This subject looks at a feature location before the feature appears

The algorithm is unable to account for participants who do this, so it is possible to exclude subjects like this from the offset correction. I’m not actively working on ways to improve this at the moment, though I am keeping in mind possible ways to more objectively evaluate which sliding window should be used on an experiment (eg, discard participants like 1904 for whom the calculation will not work; then, assume that the correction works on the remaining participants, and calculate the number of fixations lost and the number of fixations gained given a set of potential sliding windows; go with the window size that recovers the most fixations in areas of interest). From experience, I can tell you that mouse-driven experiments can handle smaller window-sizes, while joystick-driven experiments need larger window-sizes (because people are quicker to advance past the fixation cross during joystick-driven experiments, so there are fewer fixations per trial during that phase of the trial). The key is encouraging participants to look at that fixation cross – through interface design and through explanation and encouragement.
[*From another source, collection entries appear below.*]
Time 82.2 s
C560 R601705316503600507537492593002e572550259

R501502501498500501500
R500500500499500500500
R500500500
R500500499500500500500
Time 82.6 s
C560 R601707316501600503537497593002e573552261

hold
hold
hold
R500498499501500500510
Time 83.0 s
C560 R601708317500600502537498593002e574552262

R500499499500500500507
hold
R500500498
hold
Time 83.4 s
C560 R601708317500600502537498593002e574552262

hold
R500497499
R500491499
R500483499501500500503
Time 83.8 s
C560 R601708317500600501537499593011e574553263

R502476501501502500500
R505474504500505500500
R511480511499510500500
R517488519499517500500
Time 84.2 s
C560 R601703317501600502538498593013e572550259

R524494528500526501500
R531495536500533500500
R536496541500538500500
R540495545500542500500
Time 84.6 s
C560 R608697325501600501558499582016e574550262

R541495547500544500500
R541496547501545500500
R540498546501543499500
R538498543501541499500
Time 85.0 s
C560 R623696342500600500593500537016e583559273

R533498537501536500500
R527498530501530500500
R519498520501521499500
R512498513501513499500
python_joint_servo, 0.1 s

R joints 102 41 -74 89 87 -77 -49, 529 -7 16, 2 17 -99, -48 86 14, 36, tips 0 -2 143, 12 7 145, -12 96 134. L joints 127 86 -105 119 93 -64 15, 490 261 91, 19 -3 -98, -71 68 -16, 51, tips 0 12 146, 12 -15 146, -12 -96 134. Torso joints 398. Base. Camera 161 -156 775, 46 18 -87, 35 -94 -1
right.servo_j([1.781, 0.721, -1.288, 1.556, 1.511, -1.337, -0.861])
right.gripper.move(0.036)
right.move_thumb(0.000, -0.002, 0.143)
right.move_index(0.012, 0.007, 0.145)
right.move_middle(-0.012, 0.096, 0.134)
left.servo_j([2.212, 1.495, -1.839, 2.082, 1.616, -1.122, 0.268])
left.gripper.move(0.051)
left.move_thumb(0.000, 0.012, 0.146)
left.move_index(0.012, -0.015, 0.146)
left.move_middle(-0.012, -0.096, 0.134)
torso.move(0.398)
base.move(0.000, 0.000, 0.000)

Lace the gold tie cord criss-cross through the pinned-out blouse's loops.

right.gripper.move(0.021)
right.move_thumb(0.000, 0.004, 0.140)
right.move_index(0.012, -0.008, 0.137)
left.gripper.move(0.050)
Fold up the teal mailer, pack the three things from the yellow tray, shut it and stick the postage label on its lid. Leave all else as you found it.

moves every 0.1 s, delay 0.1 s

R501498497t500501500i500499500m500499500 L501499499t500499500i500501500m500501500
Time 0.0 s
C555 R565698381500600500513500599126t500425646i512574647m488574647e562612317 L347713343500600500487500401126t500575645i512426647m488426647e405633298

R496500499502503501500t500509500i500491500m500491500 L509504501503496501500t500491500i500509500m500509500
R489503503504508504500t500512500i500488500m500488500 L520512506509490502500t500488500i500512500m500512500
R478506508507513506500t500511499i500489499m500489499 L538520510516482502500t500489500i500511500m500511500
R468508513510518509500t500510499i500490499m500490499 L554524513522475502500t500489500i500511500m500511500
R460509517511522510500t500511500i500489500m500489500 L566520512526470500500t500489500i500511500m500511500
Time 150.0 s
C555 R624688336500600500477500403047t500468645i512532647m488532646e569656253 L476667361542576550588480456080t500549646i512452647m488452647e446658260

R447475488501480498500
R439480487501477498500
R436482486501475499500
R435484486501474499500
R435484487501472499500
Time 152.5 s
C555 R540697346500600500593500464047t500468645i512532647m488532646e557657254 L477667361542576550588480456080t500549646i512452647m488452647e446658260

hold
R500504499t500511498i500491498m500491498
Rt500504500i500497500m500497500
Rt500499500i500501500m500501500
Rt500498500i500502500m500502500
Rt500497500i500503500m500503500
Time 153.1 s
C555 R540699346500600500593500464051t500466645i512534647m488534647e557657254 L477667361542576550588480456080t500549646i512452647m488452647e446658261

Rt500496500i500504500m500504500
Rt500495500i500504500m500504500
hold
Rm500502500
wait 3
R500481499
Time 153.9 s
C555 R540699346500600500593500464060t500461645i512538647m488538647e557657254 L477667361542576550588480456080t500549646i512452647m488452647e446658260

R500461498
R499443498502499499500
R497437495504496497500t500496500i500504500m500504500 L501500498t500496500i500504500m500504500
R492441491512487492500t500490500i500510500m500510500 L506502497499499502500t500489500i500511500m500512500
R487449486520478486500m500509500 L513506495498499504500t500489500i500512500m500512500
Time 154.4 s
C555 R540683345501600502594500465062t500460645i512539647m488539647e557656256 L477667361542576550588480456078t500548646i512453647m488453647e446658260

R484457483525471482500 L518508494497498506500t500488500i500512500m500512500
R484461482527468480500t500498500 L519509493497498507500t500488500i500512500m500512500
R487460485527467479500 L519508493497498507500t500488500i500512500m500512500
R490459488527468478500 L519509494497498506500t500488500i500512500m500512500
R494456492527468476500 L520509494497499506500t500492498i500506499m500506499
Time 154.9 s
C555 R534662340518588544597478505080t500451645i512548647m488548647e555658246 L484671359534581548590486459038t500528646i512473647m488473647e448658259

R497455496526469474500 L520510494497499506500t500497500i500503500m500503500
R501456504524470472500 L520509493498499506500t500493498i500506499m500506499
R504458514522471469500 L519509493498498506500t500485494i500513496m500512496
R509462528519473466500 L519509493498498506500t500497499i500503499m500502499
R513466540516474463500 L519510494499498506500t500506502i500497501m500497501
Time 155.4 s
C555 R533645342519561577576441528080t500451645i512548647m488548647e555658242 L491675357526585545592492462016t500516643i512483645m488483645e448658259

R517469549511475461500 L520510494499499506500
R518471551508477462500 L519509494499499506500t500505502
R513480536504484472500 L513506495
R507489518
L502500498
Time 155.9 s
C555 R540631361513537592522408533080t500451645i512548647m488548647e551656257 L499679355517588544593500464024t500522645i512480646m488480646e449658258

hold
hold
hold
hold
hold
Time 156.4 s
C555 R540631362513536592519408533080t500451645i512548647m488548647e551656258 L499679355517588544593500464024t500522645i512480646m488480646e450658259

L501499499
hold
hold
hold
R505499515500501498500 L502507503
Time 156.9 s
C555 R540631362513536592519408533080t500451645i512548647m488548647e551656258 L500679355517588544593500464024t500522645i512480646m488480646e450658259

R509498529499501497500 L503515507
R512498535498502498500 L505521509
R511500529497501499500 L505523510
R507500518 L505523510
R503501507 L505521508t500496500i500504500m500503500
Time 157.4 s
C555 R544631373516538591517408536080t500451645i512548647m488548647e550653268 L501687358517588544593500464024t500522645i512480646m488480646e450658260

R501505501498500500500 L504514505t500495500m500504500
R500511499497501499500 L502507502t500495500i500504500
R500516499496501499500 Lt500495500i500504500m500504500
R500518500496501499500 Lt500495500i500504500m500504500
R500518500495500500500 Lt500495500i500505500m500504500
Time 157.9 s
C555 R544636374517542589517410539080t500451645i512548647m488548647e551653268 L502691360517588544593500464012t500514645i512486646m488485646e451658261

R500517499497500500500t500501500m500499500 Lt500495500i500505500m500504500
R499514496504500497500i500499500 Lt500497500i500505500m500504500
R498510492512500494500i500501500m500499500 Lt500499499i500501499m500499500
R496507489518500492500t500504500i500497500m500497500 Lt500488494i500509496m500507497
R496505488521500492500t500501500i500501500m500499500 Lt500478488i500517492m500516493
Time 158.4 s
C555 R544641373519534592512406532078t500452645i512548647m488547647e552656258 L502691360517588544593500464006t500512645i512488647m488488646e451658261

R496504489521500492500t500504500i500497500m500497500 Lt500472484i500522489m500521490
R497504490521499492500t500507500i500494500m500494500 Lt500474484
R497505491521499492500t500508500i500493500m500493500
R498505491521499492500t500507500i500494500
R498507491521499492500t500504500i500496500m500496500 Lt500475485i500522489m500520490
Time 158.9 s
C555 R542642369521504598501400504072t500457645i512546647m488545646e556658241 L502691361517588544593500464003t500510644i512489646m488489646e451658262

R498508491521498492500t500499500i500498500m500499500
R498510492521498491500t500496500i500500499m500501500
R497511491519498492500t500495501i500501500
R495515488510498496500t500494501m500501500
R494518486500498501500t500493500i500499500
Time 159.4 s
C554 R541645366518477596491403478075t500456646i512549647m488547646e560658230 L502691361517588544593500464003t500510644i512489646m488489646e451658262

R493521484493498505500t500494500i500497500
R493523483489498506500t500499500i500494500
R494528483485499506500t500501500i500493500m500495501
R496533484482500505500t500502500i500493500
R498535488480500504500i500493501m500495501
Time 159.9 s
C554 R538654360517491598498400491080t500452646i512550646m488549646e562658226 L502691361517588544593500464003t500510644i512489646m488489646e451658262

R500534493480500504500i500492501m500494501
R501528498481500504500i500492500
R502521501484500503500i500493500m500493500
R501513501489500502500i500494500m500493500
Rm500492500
Another problem the algorithm is unable to account for is “squishers” – people who lean away from the computer partway through the experiment. Eyes that are farther from the screen don’t need to move as much in order to foveate the category features, and the eye-tracker registers a pattern that implies the three features were very close to each other in the centre of the screen. This happens very rarely, however, because our RAs are very diligent about asking people to remain seated in the same position for the entirety of the experiment.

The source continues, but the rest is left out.